In the courtroom after the military panel members filed out, Mr. Hamdan, who was captured in the middle of the Afghan war on Nov. 24, 2001, hugged the former American military lawyer, Charles Swift, who has represented him here for four years and helped take his case to the Untied States Supreme Court.

The sentence came after the first war crimes trial here in a system the administration says it plans to use to try about 80 other detainees here. Twenty other detainees are already facing charges.

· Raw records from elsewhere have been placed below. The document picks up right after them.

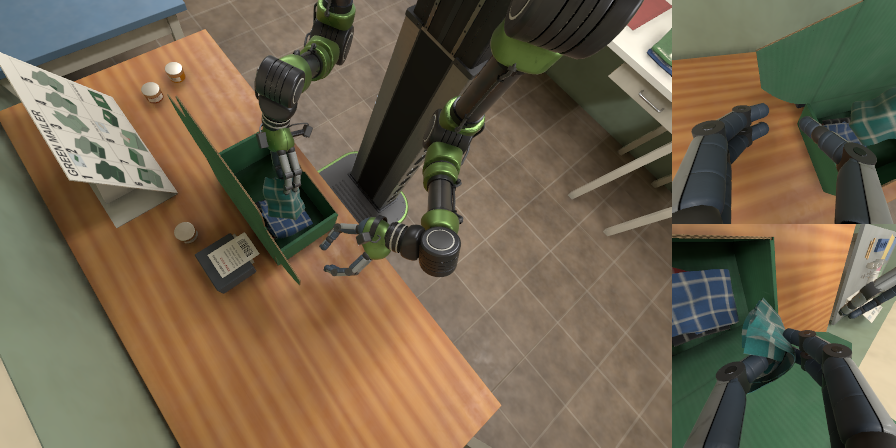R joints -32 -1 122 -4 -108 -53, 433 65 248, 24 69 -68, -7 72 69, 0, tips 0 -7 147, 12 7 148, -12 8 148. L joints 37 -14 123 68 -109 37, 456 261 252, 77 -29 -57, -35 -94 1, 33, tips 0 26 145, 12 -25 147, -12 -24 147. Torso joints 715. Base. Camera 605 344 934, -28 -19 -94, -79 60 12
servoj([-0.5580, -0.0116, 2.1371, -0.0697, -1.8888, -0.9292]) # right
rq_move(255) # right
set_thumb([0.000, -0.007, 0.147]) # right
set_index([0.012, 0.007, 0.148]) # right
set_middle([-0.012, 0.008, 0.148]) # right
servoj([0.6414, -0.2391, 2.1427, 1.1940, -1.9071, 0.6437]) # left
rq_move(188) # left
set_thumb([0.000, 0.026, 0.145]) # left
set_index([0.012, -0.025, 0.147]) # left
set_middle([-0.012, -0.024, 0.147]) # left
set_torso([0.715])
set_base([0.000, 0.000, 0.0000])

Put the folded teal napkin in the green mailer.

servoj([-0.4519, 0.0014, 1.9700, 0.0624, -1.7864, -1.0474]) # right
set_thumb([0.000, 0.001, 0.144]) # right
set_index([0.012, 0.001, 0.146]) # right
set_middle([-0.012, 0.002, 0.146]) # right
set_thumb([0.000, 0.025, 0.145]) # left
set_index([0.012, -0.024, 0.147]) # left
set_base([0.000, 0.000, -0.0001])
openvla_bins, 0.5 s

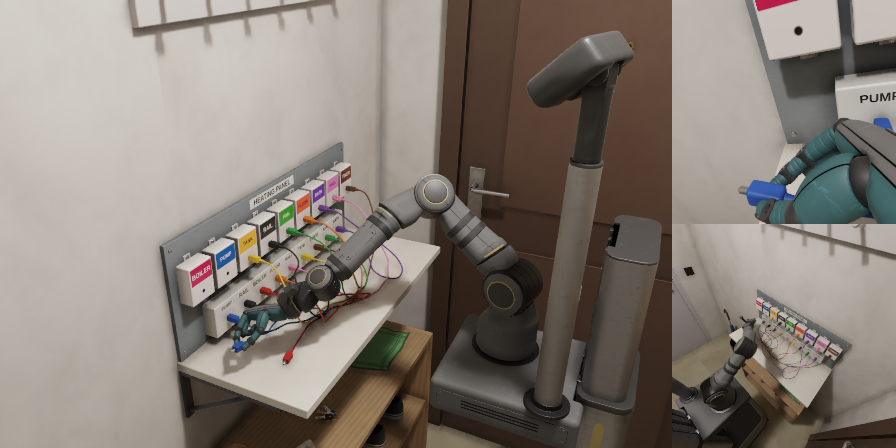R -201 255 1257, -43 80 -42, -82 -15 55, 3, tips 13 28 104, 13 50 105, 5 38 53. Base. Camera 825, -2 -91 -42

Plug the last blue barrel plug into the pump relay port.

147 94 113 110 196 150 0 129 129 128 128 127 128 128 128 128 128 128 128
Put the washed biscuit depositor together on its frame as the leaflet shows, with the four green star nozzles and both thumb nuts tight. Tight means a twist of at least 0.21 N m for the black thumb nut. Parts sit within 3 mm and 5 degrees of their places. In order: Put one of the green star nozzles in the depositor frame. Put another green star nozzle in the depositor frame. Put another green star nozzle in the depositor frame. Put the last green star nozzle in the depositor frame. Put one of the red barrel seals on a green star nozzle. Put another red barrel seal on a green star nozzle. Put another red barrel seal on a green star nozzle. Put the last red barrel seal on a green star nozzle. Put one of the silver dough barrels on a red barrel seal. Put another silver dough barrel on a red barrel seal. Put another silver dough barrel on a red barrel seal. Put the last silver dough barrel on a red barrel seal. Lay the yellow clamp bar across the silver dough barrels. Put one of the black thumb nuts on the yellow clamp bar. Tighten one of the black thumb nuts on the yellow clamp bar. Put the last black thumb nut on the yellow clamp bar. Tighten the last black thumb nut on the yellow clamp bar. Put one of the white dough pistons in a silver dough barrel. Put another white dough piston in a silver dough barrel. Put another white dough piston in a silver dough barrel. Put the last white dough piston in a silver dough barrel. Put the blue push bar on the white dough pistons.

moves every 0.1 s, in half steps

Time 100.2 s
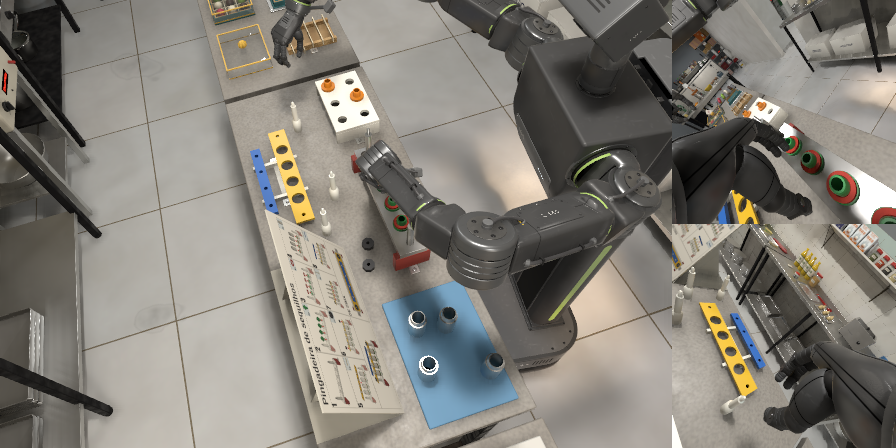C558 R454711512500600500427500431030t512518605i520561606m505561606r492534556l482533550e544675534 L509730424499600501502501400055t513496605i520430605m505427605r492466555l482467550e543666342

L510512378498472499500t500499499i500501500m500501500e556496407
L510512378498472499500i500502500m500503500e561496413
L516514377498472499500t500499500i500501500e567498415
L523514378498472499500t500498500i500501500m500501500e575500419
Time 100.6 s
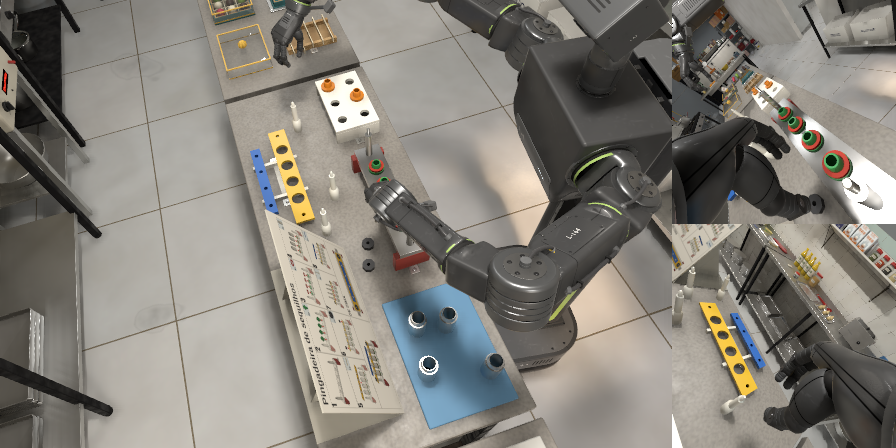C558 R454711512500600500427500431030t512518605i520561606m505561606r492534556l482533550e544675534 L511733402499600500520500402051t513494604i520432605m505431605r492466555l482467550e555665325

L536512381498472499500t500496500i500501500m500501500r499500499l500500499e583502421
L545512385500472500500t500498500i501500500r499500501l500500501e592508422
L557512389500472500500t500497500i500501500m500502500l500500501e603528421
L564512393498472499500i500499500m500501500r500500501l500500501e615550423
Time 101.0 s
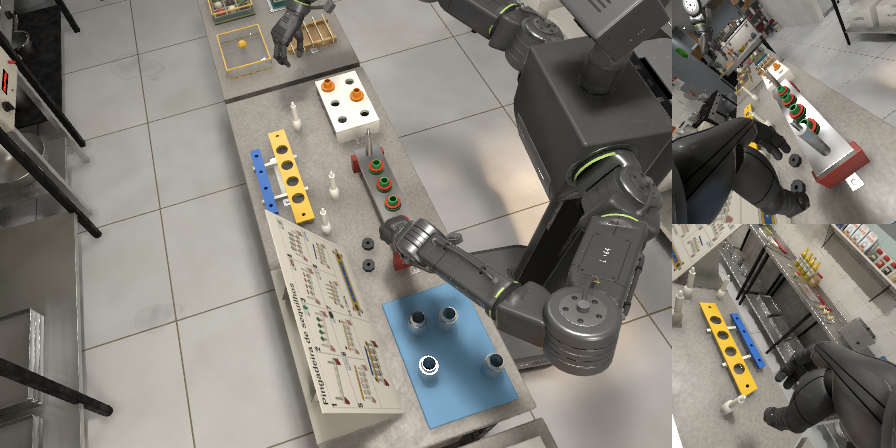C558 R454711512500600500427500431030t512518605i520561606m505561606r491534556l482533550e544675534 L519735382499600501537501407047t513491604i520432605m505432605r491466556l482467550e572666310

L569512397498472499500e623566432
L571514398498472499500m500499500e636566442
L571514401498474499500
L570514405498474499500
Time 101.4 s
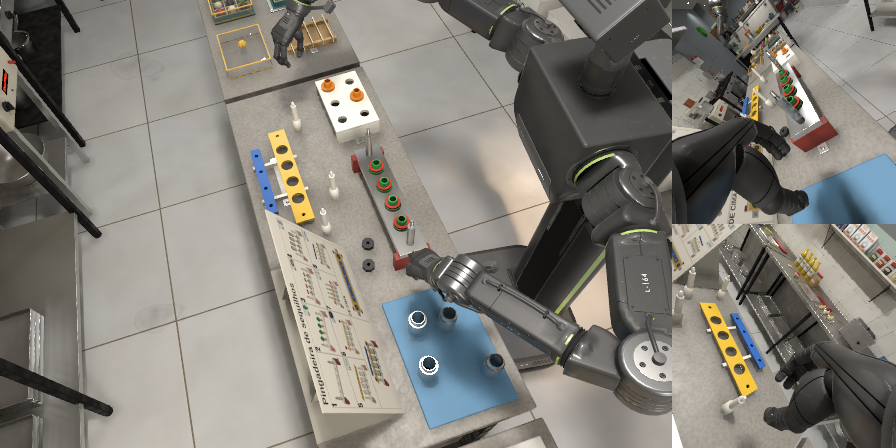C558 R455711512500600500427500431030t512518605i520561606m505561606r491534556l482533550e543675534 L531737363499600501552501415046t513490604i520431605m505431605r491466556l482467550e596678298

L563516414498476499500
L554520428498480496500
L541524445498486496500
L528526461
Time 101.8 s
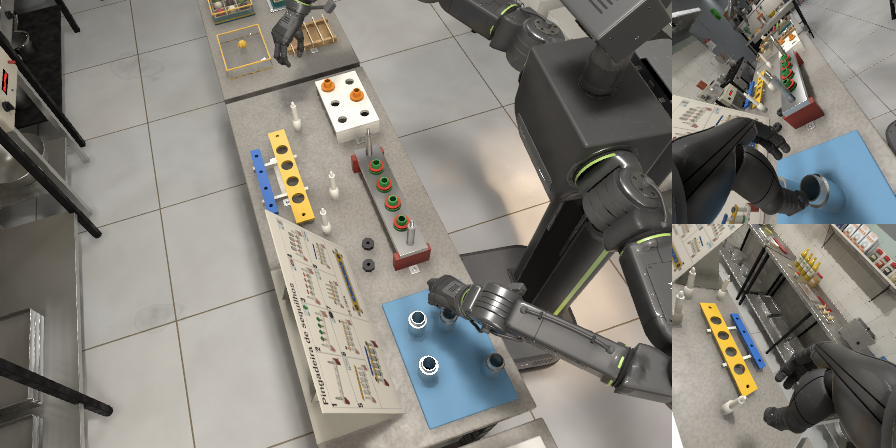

Supporters of the military commission system immediately said the sentence proved that the Bush administration’s system for trying detainees here was legitimate and fair. David Rivkin, a Washington lawyer who has been a consistent supporter of the administration’s detention policies, said it would be difficult for anyone to criticize the system after the sentence.

“This is an enormously compelling indication of how independent the process has been,” Mr. Rivkin said. He added that the defense had been successful in portraying Mr. Hamdan as a marginal player in al Qaeda who had no involvement in terror planning.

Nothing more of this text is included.